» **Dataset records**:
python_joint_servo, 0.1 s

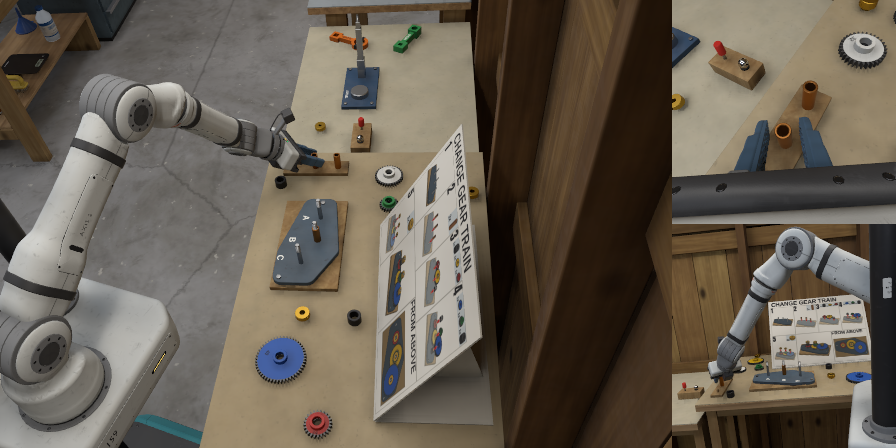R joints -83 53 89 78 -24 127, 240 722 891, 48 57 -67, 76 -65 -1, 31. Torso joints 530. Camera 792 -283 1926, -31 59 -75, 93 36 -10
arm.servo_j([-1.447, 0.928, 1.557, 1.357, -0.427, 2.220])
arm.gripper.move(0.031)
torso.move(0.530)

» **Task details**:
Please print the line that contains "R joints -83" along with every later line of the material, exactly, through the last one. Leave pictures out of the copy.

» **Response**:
R joints -83 53 89 78 -24 127, 240 722 891, 48 57 -67, 76 -65 -1, 31. Torso joints 530. Camera 792 -283 1926, -31 59 -75, 93 36 -10
arm.servo_j([-1.447, 0.928, 1.557, 1.357, -0.427, 2.220])
arm.gripper.move(0.031)
torso.move(0.530)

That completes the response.